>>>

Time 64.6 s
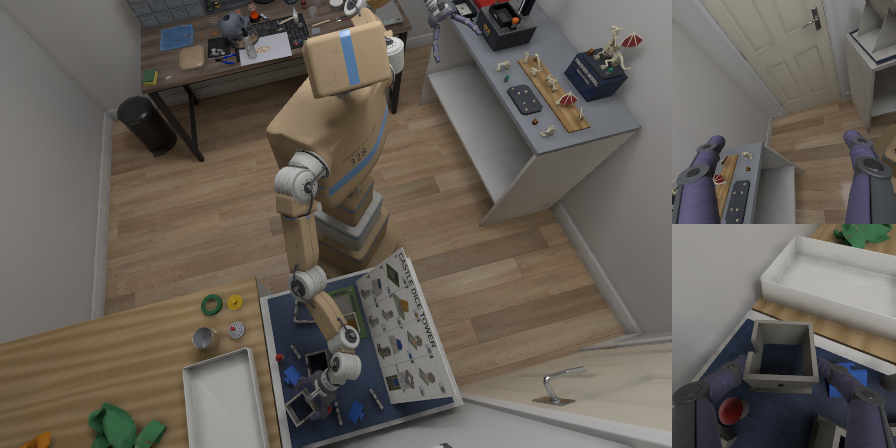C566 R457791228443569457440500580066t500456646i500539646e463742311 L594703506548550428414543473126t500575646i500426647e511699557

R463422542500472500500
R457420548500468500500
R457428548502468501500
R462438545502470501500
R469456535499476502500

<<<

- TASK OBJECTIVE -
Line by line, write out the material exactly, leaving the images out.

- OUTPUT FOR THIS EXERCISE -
Time 64.6 s
C566 R457791228443569457440500580066t500456646i500539646e463742311 L594703506548550428414543473126t500575646i500426647e511699557

R463422542500472500500
R457420548500468500500
R457428548502468501500
R462438545502470501500
R469456535499476502500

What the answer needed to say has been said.